# What is the logical difference between if (isupper(text[i]) == true) and if (isupper(text[i]))?

In my original code I had this:

``````if (isupper(text[i]) == true)
{
int j = (int) text[i] % 65;
int k = (j + key) % 26;
char l = (char) k + 65;
printf("%c\n", l);
}
``````

and whenever I ran it, it skipped over this block, even though the condition was met. However, after one small modification (see below) it worked.

``````if (isupper(text[i]))
{
int j = (int) text[i] % 65;
int k = (j + key) % 26;
char l = (char) k + 65;
printf("%c", l);
}
``````

Why is this the case?

The isupper() function (and all of it's cousins) returns an int, not a bool. Depending on which function call (isalpha, isfloat, isupper, islower, etc.) is invoked, an integer that is a power of 2 will be returned when the function is supposed to return true, and will ALWAYS return 0 when returning false.

With that in mind, you need to understand exactly what those two statements mean and how an integer is interpreted as a bool.

First, remember that 0 is always interpreted as false. A non-zero integer (even a negative) is interpreted as true.

Now, going the other way, `true` is interpreted as 1 and only 1. False is always interpreted as 0.

So let's look at the two if statements.

``````if (isupper(text[i]) == true)
``````

The isupper() function happens to return 256 when true. The statement will evaluate the isupper call as 256, then will evaluate true as 1, and finally will compare 256 == 1, which is false. The problem here should now be obvious. (It's also a common mistake for new programmers. )

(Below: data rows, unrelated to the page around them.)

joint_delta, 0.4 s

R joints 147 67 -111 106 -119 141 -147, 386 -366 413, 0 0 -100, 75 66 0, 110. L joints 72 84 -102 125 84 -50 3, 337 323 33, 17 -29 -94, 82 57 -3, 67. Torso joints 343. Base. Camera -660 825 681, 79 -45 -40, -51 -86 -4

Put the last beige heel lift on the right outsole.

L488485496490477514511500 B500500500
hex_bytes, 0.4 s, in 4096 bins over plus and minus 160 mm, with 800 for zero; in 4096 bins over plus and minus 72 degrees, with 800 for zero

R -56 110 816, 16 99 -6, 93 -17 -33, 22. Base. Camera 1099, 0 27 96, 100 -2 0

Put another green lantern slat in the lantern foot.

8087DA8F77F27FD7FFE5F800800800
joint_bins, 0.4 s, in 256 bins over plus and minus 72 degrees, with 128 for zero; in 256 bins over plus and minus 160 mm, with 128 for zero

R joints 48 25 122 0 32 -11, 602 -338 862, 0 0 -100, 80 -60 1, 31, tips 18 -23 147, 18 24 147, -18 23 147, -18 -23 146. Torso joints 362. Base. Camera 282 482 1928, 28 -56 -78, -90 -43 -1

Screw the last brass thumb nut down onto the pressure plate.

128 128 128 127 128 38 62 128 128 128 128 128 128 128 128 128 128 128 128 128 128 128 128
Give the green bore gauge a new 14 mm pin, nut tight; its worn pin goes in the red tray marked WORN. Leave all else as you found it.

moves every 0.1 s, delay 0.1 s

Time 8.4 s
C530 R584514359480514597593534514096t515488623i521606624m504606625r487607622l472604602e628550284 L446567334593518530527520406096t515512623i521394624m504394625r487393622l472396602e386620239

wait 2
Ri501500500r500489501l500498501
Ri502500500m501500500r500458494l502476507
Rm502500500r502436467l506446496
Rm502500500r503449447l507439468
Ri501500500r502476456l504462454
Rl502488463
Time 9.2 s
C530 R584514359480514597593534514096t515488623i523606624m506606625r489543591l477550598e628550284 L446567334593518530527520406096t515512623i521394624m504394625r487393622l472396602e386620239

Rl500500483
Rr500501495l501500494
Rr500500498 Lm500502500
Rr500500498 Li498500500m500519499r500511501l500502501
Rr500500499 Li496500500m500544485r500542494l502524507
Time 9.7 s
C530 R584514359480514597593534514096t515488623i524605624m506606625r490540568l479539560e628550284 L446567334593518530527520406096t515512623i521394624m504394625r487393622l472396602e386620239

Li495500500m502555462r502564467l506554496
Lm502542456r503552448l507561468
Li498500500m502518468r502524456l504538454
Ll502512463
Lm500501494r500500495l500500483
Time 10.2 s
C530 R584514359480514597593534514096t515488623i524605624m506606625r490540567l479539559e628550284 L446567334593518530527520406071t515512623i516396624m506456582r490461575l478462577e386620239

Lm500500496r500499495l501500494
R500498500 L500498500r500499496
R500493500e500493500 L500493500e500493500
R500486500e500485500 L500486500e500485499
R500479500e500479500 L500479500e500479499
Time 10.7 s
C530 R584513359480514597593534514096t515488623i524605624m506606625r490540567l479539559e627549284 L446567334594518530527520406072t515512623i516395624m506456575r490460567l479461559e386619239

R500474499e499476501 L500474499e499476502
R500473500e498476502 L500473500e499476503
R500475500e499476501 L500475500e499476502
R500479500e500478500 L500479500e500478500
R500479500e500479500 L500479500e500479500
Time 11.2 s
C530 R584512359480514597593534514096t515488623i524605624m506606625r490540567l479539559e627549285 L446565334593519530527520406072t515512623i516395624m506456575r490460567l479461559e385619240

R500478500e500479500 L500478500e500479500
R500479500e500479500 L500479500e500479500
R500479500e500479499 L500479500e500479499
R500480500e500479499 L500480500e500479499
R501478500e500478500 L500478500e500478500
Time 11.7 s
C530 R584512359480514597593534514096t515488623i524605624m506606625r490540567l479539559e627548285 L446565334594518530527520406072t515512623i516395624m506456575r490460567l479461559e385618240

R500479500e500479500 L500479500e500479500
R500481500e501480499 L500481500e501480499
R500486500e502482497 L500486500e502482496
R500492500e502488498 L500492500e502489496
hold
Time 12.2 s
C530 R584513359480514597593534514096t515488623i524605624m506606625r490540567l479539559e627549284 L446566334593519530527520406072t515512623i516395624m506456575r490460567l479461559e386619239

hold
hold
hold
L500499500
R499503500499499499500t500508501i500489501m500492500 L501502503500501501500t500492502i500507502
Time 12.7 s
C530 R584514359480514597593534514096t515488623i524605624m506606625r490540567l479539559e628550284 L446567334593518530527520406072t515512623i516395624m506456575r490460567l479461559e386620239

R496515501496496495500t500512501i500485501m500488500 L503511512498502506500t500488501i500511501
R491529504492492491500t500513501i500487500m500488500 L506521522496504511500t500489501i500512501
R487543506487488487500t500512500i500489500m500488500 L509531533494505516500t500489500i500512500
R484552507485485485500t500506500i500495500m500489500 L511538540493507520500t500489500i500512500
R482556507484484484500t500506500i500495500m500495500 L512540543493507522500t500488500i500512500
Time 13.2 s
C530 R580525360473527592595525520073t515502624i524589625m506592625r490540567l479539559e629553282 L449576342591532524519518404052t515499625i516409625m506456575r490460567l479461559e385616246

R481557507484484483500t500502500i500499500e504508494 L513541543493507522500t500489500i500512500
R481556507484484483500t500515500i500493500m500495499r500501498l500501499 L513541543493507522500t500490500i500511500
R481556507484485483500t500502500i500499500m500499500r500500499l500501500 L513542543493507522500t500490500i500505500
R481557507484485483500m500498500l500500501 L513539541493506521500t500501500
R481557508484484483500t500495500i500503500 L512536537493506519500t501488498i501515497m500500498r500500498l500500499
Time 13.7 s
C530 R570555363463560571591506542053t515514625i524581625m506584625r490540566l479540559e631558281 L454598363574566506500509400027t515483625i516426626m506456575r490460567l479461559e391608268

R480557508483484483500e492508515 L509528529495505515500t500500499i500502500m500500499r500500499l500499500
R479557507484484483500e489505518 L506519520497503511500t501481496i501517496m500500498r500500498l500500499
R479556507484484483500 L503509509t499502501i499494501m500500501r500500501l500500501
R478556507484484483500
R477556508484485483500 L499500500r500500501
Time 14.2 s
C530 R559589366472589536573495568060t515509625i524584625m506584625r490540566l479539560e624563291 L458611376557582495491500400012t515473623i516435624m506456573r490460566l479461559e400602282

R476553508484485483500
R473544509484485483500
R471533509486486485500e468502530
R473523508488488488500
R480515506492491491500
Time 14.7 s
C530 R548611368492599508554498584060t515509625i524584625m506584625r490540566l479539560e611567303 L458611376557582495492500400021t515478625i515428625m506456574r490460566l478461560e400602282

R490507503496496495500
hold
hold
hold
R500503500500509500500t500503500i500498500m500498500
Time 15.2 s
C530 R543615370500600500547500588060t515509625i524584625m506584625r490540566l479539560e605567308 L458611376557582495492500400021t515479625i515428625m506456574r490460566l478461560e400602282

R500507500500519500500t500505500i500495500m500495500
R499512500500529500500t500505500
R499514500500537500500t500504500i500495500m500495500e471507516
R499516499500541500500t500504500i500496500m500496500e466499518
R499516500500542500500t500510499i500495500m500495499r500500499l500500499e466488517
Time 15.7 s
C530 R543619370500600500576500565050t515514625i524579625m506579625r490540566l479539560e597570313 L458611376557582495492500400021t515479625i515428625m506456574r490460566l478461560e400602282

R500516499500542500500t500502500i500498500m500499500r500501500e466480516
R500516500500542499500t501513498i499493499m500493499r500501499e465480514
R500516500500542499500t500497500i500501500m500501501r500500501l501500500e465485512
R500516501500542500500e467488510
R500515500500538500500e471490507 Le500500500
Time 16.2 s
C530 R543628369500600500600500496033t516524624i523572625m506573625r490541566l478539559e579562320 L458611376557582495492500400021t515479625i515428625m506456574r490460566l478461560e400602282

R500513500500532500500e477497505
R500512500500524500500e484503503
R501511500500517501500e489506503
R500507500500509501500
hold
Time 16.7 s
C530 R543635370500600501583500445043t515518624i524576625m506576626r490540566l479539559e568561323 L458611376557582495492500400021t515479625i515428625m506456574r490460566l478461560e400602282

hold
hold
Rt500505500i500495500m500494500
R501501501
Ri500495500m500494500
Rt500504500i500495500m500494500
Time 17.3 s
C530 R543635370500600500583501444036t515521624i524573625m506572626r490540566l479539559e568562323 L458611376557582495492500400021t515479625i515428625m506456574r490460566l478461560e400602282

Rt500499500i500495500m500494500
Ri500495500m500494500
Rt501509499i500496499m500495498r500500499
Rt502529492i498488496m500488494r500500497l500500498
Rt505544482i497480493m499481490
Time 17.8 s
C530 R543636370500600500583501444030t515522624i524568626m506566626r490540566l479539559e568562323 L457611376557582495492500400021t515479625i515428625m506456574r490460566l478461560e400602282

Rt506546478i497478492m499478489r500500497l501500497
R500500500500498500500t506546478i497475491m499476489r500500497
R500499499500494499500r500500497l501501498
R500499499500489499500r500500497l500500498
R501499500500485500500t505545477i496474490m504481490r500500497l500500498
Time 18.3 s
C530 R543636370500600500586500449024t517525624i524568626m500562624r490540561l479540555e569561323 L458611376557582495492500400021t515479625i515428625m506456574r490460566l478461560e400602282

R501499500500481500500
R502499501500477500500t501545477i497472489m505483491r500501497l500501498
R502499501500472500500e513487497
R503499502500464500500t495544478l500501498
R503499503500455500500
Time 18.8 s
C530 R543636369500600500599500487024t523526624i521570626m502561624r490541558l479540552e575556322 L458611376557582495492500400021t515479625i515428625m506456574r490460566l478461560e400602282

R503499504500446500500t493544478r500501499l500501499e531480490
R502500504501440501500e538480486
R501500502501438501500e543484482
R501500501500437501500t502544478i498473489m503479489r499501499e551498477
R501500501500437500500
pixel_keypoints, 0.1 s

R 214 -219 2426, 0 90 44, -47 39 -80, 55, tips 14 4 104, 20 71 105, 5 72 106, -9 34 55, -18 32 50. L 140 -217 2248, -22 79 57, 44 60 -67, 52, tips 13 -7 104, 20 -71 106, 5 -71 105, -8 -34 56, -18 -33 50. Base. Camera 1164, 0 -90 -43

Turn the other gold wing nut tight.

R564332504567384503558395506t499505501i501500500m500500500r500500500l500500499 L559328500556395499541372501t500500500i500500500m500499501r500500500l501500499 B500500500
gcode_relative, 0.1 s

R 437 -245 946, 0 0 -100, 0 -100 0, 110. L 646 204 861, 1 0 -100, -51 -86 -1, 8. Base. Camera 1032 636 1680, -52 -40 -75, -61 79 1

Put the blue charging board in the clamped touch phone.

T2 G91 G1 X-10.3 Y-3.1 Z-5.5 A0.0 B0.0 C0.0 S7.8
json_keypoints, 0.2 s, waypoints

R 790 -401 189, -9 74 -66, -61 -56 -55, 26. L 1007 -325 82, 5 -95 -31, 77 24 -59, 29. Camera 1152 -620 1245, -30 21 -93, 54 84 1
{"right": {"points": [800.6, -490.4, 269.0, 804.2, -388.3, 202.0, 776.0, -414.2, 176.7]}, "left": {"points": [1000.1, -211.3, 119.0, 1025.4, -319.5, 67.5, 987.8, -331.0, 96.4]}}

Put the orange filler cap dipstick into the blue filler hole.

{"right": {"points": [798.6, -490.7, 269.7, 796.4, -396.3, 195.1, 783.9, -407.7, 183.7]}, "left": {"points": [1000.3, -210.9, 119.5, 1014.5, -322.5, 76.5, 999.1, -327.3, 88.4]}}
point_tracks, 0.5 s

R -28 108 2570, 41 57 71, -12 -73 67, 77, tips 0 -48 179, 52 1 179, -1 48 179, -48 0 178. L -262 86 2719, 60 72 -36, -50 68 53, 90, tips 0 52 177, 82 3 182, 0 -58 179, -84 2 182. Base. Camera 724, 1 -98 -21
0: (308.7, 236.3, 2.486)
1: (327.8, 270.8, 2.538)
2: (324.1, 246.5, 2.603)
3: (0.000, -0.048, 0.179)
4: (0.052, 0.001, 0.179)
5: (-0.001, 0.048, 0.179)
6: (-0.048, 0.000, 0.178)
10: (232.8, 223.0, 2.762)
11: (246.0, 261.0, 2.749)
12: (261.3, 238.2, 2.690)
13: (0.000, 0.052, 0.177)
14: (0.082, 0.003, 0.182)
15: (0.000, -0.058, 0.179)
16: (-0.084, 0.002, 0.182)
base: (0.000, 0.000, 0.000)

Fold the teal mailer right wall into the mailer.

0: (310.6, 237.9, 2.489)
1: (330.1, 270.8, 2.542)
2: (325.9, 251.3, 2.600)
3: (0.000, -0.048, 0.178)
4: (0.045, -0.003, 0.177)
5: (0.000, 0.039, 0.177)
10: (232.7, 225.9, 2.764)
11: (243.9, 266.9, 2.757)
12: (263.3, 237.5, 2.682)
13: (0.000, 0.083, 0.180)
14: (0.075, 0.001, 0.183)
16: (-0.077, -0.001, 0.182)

Now look at the other version.

`````` if (isupper(text[i]))
``````

This evaluates isupper()'s result as 256. It then evaluates 256 as true or false. Since it's a non-zero int, it evaluates as true.

Now that you see what actually happens, step-by-step, does it make sense?

When using any of the functions in this family, always just use the function call and never compare to true. Also, make sure that you always understand the return values of function calls that you use.